Behavioural patterns. A candidate's social media activity over time reveals patterns of behaviour — temperament, judgement, professional conduct — that a curated CV and a structured interview are designed to conceal. Aggressive or confrontational online interactions, discriminatory commentary, or evidence of poor professional judgement provide data points that are relevant to the appointment decision and unavailable through any other means.

Association risk. The professional and personal networks visible through digital platforms reveal associations that may create compliance, reputational, or operational risk. A candidate connected to individuals under regulatory investigation, associated with organisations on sanctions lists, or linked to entities with adverse reputational histories presents risks that emerge only through digital analysis.

Consistency of representation. Discrepancies between the information a candidate presents in their application and the information available in their digital footprint — different employment dates, omitted roles, exaggerated qualifications, undisclosed directorships — are identifiable through systematic digital screening and frequently invisible to traditional reference-based processes.

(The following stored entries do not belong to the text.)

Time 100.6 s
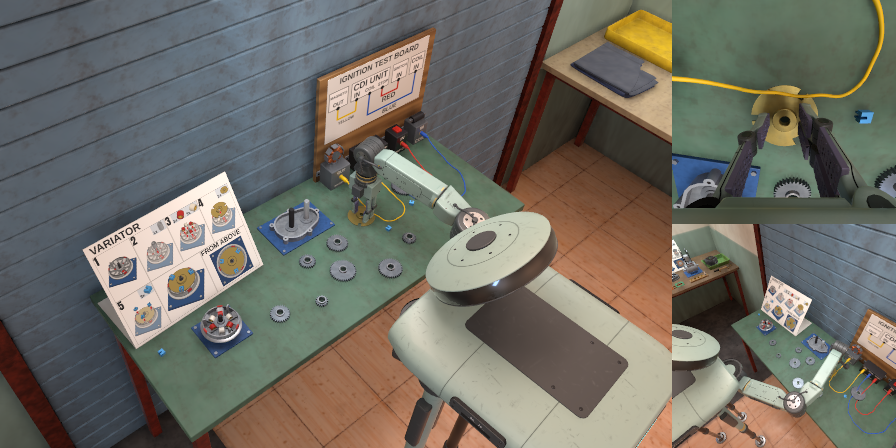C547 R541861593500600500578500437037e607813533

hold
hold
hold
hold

Historical conduct. Archived content — deleted social media posts recoverable through web archives, historical forum activity, cached professional profiles — reveals conduct that the candidate may have believed was no longer accessible. The digital record is more permanent than most individuals assume, and more discoverable than most diligence processes are designed to find.

The Methodology Question

The value of digital screening is a function of the methodology applied. Automated keyword-based screening — the approach employed by most bulk-processing services — identifies surface-level issues through algorithmic pattern matching. It flags profanity, identifies explicit content, and categorises posts by topic. It does not interpret context, assess judgement, or evaluate the significance of what it finds.

The limitations of automated screening are significant. Irony is indistinguishable from sincerity. Professional commentary on a sensitive topic is indistinguishable from personal endorsement. A post sharing a news article about extremism is flagged identically to a post endorsing extremism. The false positive rate of keyword-based screening degrades trust in the process and creates legal risk in the assessment.

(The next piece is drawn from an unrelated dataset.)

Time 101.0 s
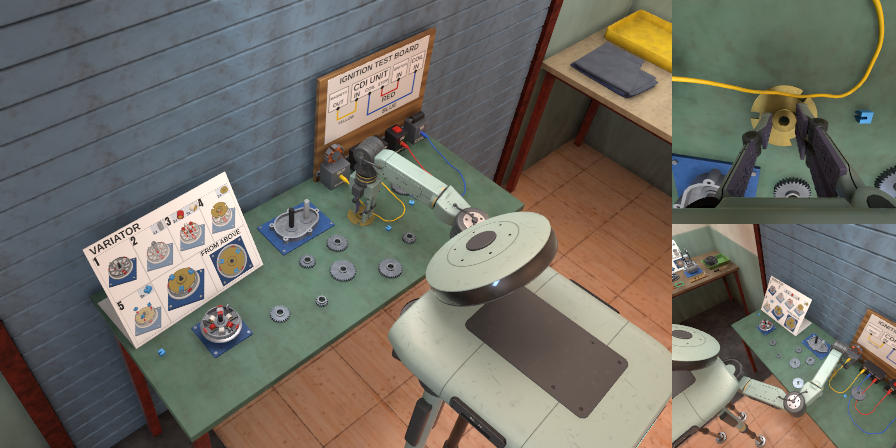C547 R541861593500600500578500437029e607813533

Human-reviewed digital screening addresses these limitations by applying analytical judgement to the data that automated tools collect. The human analyst interprets context, distinguishes commentary from conduct, evaluates patterns rather than isolated incidents, and produces assessments that reflect the nuance the compliance decision requires.

The distinction matters legally as well as practically. The UK GDPR and the Data Protection Act 2018 require that decisions with significant consequences for individuals are not based solely on automated processing. Digital screening that informs employment or appointment decisions must incorporate meaningful human review to satisfy this requirement.

The Candidate's Position

The rise of digital screening in compliance creates obligations in both directions. Organisations have a duty to conduct reasonable diligence. Individuals have an interest in ensuring their digital footprint reflects the professional standing they wish to present.

The executive who has never audited their own digital footprint — who does not know what a comprehensive search of their name, their email addresses, their username history, and their platform activity would reveal — is operating with an exposure they have chosen not to measure. The exposure does not diminish through ignorance. It persists until it is discovered — by an employer, a regulator, a journalist, or an adversary.

A self-screening exercise — conducted before the external diligence process, by a service with the methodology to identify what an adversary or a compliance officer would find — converts an unknown vulnerability into a manageable one. The content that cannot be removed can be contextualised. The content that can be removed should be. The content that does not yet exist can be governed to ensure it does not create future exposure.

The choice is not whether your digital behaviour will be evaluated. It is whether you will evaluate it first.